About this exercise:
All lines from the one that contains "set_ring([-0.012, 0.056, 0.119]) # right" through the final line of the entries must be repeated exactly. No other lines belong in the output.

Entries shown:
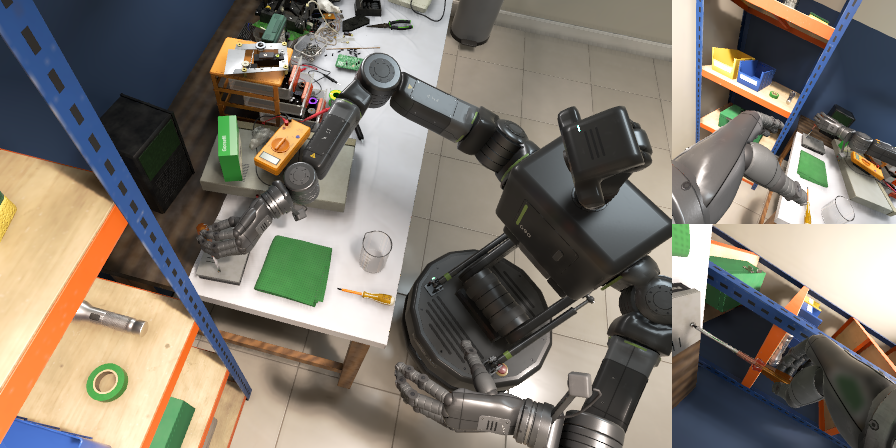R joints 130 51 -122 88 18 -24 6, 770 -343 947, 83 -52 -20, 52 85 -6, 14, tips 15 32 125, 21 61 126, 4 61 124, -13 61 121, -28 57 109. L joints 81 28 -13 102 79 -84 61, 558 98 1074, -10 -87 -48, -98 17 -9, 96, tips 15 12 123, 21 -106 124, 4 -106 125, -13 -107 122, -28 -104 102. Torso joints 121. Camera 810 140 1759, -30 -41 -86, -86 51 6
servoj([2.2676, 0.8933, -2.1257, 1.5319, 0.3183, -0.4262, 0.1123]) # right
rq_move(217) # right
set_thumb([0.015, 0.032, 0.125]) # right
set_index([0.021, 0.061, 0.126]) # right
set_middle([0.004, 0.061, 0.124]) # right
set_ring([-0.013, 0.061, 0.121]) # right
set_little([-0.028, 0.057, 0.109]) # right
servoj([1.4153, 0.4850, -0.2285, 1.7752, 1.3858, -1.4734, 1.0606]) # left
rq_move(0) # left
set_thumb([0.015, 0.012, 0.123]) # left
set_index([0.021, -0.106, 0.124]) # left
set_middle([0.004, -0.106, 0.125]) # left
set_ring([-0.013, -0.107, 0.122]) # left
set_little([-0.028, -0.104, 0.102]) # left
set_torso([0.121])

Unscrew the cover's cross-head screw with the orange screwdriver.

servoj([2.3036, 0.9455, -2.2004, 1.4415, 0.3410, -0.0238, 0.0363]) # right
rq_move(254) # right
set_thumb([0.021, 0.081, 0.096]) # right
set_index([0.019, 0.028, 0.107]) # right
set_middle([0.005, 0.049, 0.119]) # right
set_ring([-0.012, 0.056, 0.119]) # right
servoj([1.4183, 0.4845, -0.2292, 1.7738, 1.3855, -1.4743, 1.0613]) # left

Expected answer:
set_ring([-0.012, 0.056, 0.119]) # right
servoj([1.4183, 0.4845, -0.2292, 1.7738, 1.3855, -1.4743, 1.0613]) # left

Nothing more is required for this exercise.